There are hormonal symptoms that can mimic disorders doctors may not consider to be related to hormones. For instance, if you suffer from headaches or migraines, your doctor may tell you to take medicine that can make the headaches stop. He or she may only diagnose your headaches as being a result of tension or stress.
They have not gotten to the source of your headaches, however, and it could be due to hormone levels in your system. Too much or too little of a hormone can cause headaches. Addressing the source, or hormone levels, could prevent headaches and you would no longer need to take medication for headaches.
Anxiety, depression, weight gain and fatigue could be related to your thyroid hormones, not chemical imbalances. Bipolar disorder has been mistaken for hormonal imbalances. Inability to concentrate and focus may be a hormonal imbalance, not attention deficit disorder.
Even birth control pills can create hormonal imbalances in young women.
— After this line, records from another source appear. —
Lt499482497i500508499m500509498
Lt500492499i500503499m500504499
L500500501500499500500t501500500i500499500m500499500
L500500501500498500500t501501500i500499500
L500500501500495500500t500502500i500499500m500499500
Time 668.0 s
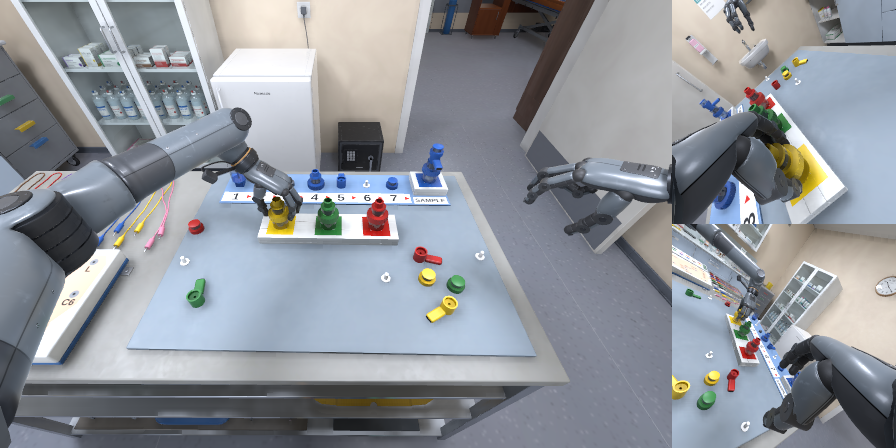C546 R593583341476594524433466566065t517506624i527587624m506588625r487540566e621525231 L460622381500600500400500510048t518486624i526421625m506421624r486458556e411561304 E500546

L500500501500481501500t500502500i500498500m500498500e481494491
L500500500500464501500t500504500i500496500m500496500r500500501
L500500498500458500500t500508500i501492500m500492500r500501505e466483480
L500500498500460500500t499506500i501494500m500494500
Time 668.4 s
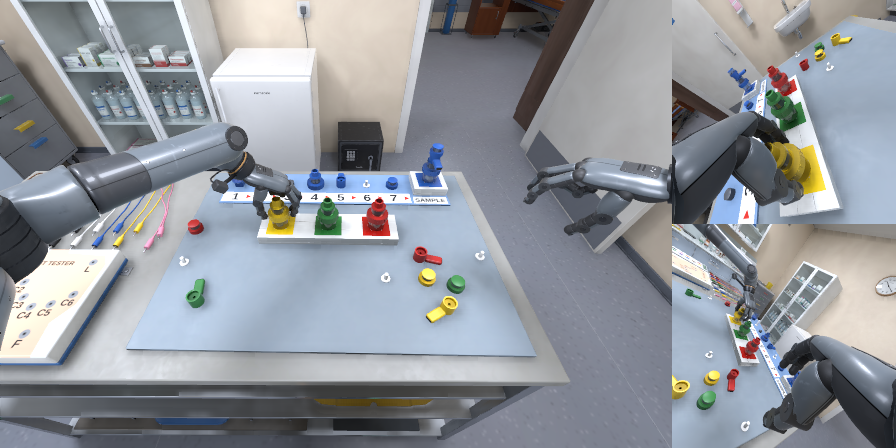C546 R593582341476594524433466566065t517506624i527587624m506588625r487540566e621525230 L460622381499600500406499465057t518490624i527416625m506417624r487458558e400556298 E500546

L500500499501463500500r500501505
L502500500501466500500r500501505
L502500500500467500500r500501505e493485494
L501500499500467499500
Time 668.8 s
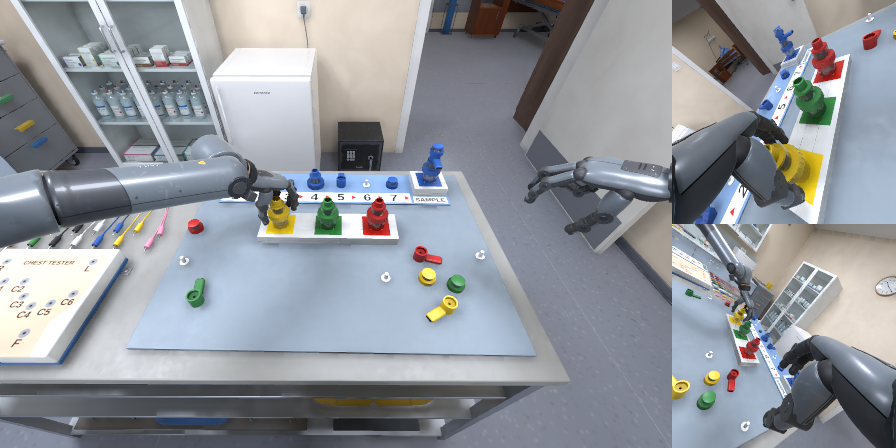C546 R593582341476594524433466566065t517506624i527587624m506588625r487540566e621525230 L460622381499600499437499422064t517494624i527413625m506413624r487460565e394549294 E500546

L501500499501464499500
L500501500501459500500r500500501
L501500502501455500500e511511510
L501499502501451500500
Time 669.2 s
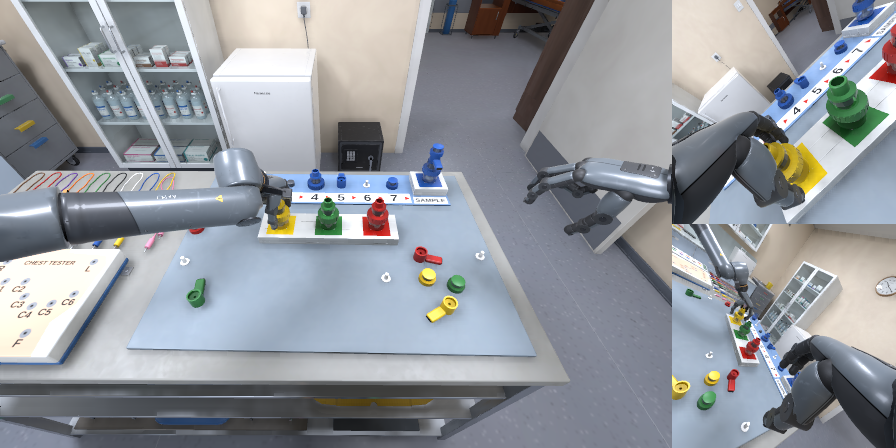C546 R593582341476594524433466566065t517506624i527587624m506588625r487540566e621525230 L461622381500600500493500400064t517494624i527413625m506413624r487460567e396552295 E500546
Therefore, it is so important for you to be able to recognize imbalances in your hormones.
Recognize Hormonal Imbalances
In young women, hormonal imbalances can appear in many different forms. When a girl has tender breasts, it is often associated with her menstrual cycle. But there are other times when tender breasts could be a system of a greater hormonal imbalance.
Hot flashes mostly happen during menopause, in women who are older. But if there are times when a young woman has hot flashes, receiving medical attention may be necessary. Other symptoms of an imbalance can be extreme fatigue, mood changes, clouded thinking, irregular periods, and excessive sweating.
Bloating, digestive issues, sleep disturbances, acne, brain fog, low sex drive, changes in breasts, and unhealthy skin could also be contributed to hormonal imbalances.
Get the Right Help
Acne, for example, often appears during teenage or young adult years. It is typically diagnosed as being a hormone related problem. But most doctors do not prescribe hormone related treatments to fix the acne. Instead, they prescribe chemical medicines to treat the symptoms.
If your doctor is simply treating the symptoms of a hormone imbalance, it’s time to seek help from a hormone specialist. Choose a doctor who focuses who take a varied approach based on your individual needs, including testing your hormones first.
Natural doctors may use detox diets, stress management, and sleep hygiene to help balance your hormones. They can test your hormones to see which are lacking. And then they can offer replacement hormone therapies.
Consider Natural Hormone Replacement Therapy
Natural hormone replacement therapy is a treatment in which doctors treat patients whose bodies are not producing enough of a hormone. And because of this, patients are experiencing negative side effects.
In a simple procedure, doctors can create as many identical hormones as you need to help you achieve rebalance. The hormones are created in a lab, often derived from natural sources.
The process is quick and very effective. It involves a simple injection. You can receive a treatment on your lunch break and return to work afterward. Replacement therapy doesn’t stop after the injection. Maintaining hormone health is part of the program.
Maintain Optimal Hormone Health
Working with a natural doctor, you can develop a long-term plan to keep your hormones balanced. This plan can focus on diet and nutrition, because what you eat and drink, can affect your hormonal balance.
Because stress can wreak havoc on your hormones, stress management techniques, including yoga and meditation, are important tools to use. Your doctor may also want to establish an exercise plan and therapies to replace vitamins and nutrients.
In conclusion, the more you know about your health, especially your hormonal health, the easier it will be to restore hormone levels. If you have been struggling with physical or mental symptoms that are unexplained, or don’t seem to improve no matter what you try, seek help from a professional hormone specialist.